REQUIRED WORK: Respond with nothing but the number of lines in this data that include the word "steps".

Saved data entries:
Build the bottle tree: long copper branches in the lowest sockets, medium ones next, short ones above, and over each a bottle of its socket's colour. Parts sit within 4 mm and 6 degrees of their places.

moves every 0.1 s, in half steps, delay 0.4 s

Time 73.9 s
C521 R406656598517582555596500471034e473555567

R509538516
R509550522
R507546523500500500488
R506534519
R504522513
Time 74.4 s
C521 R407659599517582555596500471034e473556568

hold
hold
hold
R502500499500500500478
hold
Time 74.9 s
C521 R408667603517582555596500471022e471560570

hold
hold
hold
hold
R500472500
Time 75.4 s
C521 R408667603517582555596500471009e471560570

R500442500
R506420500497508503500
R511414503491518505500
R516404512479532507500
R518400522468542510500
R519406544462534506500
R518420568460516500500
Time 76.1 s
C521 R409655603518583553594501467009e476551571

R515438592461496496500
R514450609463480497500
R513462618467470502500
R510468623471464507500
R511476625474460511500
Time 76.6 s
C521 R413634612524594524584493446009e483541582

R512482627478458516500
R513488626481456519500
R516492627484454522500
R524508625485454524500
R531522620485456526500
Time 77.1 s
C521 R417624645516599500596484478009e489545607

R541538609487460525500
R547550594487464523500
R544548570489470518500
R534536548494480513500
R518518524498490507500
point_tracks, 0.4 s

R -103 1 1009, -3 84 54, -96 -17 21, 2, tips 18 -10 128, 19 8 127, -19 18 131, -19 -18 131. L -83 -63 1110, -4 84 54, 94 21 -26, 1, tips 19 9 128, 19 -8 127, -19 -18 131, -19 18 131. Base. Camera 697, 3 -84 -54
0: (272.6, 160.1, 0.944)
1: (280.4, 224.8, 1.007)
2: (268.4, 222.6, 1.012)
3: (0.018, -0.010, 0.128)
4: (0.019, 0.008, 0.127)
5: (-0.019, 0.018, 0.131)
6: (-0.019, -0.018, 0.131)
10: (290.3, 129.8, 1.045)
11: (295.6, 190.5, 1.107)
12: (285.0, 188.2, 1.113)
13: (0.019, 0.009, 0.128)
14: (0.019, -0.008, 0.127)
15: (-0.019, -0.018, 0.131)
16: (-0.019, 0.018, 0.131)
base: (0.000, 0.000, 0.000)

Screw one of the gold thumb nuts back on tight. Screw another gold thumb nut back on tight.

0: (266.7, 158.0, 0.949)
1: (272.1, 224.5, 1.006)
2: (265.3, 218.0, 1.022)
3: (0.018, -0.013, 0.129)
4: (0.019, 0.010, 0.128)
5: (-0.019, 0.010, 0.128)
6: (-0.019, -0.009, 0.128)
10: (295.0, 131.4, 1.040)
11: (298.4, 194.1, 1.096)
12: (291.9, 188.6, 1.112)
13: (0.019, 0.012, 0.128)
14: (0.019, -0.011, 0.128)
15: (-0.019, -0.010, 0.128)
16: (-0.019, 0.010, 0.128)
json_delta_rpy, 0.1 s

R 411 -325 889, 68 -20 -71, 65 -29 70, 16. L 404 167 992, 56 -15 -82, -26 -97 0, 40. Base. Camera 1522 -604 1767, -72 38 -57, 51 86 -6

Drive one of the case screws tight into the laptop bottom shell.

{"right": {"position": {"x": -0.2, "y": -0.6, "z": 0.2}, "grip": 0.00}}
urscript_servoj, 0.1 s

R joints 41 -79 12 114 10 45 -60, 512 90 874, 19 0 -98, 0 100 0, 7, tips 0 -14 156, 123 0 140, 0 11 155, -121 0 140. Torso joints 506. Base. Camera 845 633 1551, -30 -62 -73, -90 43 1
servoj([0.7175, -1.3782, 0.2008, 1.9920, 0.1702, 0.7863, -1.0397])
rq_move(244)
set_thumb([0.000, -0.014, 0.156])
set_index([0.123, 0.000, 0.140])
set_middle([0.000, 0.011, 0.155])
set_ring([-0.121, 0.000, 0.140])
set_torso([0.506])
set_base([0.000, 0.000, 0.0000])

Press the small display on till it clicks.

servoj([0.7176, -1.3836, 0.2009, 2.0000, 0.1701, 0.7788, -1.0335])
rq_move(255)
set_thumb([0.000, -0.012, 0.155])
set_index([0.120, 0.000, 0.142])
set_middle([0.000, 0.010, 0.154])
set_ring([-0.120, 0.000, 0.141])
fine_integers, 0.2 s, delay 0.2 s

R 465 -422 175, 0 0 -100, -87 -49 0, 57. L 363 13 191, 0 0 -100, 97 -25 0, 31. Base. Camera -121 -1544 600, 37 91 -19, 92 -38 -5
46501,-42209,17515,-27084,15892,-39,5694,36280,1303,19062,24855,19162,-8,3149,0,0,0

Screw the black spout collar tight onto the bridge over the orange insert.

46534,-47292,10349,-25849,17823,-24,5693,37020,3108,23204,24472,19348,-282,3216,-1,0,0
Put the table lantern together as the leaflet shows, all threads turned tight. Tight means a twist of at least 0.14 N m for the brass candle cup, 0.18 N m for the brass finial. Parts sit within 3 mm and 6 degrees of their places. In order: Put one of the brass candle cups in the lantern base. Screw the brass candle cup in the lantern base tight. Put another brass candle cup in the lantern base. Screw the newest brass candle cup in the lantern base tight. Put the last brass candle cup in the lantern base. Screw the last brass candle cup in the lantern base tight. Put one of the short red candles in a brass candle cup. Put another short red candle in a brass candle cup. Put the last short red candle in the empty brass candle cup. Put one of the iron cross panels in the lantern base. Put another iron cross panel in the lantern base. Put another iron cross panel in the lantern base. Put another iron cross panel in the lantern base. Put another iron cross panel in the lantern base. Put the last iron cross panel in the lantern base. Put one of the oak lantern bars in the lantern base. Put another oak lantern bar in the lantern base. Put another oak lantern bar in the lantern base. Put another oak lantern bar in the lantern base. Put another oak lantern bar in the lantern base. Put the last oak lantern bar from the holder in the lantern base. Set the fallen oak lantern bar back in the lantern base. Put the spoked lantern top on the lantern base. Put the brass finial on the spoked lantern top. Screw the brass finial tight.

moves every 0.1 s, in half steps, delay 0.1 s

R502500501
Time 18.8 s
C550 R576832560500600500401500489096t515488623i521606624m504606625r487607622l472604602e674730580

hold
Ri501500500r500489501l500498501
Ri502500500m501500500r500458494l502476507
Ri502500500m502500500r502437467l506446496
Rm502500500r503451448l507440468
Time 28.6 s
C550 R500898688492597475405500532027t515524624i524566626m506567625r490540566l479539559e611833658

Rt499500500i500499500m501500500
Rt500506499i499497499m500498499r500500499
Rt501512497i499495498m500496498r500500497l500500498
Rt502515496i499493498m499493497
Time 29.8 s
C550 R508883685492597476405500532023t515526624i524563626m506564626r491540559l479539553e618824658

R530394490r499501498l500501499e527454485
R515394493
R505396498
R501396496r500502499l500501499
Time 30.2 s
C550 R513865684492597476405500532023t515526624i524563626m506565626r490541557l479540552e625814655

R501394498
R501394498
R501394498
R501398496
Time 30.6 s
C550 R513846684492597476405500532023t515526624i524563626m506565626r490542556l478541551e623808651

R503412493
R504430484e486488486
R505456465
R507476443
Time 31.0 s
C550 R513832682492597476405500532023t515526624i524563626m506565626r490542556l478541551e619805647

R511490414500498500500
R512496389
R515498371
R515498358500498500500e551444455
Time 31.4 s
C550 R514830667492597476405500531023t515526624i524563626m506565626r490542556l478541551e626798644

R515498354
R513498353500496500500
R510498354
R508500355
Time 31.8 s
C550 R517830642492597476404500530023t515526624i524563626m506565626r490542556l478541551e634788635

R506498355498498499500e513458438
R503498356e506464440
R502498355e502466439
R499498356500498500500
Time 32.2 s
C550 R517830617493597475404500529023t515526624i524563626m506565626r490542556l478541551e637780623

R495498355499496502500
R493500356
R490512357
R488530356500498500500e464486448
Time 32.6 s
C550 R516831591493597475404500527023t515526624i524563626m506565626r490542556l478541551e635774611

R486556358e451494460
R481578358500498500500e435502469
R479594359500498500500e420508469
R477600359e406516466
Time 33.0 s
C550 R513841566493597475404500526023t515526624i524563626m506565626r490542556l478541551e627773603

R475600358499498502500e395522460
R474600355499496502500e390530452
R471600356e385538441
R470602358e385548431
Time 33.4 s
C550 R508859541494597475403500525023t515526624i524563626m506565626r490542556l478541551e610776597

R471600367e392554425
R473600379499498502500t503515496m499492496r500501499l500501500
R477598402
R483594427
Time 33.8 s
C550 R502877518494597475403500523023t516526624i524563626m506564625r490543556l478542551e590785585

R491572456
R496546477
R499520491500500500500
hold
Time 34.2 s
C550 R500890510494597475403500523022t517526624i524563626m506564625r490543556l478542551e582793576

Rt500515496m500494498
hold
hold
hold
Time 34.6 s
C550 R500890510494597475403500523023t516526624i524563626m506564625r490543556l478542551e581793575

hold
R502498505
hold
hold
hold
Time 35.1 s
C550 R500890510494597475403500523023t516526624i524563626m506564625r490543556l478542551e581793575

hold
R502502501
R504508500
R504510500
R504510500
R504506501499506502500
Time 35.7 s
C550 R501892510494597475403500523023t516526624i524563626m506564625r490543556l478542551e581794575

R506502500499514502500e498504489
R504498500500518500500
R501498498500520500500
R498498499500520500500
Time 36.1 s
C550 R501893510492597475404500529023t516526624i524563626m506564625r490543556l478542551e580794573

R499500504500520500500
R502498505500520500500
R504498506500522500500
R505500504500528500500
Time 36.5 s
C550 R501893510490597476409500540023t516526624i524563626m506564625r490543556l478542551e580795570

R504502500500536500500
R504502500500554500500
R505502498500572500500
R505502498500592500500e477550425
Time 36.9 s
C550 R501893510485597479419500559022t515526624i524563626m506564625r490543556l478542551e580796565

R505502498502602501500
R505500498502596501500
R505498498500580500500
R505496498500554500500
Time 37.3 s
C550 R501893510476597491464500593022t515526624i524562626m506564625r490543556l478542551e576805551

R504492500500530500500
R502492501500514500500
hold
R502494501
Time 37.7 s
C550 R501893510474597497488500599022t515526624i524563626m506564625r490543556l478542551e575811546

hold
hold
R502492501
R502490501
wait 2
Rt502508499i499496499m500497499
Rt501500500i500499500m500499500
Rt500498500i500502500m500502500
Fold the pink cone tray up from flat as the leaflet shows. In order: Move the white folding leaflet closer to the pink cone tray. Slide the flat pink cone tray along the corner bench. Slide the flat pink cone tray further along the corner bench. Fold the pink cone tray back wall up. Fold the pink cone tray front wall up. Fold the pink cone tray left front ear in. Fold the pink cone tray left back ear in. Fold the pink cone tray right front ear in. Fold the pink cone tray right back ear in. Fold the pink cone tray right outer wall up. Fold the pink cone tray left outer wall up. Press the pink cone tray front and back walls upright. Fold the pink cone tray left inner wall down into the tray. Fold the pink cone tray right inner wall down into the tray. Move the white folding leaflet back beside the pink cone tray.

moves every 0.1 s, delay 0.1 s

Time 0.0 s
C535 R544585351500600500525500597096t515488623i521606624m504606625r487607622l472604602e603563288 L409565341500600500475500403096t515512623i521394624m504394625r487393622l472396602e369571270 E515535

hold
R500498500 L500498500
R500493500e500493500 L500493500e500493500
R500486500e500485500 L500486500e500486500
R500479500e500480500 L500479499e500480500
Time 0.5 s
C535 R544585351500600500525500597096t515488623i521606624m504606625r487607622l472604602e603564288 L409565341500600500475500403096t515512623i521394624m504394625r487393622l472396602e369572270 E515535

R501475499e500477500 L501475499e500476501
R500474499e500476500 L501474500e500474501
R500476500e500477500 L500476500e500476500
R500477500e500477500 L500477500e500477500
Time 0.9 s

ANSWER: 2